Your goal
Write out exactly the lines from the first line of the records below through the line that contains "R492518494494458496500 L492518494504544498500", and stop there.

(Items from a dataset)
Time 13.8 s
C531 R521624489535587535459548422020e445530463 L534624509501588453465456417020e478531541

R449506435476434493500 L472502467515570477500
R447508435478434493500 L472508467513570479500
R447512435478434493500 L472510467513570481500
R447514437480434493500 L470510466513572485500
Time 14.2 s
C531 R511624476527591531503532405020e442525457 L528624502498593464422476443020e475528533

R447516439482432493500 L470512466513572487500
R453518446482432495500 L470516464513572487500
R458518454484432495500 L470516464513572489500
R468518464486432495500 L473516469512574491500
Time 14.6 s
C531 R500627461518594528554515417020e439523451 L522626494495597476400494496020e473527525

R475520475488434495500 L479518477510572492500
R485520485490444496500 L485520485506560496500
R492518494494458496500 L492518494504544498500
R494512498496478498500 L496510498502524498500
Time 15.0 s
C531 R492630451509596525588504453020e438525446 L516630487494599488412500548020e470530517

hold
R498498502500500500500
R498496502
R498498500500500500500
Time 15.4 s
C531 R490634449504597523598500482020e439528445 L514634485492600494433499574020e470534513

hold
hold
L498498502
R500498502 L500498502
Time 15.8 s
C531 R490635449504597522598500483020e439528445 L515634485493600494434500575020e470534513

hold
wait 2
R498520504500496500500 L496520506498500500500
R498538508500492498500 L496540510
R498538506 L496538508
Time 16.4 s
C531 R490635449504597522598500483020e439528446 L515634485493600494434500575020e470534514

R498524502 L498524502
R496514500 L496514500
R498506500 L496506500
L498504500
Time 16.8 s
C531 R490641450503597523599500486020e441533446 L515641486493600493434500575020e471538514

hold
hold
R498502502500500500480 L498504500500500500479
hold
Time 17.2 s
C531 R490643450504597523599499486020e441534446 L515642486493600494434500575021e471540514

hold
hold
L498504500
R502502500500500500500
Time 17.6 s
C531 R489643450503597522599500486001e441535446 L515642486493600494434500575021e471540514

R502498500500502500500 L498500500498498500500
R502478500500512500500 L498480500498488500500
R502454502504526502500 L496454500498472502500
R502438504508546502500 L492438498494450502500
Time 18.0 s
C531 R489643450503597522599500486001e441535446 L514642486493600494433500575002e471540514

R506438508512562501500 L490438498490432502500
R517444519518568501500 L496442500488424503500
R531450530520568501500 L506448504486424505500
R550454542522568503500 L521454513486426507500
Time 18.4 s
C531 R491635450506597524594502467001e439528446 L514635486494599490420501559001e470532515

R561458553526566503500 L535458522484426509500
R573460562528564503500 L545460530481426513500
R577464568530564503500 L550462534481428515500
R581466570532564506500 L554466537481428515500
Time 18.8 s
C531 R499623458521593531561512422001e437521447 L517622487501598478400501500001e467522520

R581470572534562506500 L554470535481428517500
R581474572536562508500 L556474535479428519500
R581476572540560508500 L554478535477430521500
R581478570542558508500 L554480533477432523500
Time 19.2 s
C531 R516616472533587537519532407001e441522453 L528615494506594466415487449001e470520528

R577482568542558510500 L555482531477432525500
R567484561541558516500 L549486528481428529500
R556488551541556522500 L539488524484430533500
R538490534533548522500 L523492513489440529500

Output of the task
Time 13.8 s
C531 R521624489535587535459548422020e445530463 L534624509501588453465456417020e478531541

R449506435476434493500 L472502467515570477500
R447508435478434493500 L472508467513570479500
R447512435478434493500 L472510467513570481500
R447514437480434493500 L470510466513572485500
Time 14.2 s
C531 R511624476527591531503532405020e442525457 L528624502498593464422476443020e475528533

R447516439482432493500 L470512466513572487500
R453518446482432495500 L470516464513572487500
R458518454484432495500 L470516464513572489500
R468518464486432495500 L473516469512574491500
Time 14.6 s
C531 R500627461518594528554515417020e439523451 L522626494495597476400494496020e473527525

R475520475488434495500 L479518477510572492500
R485520485490444496500 L485520485506560496500
R492518494494458496500 L492518494504544498500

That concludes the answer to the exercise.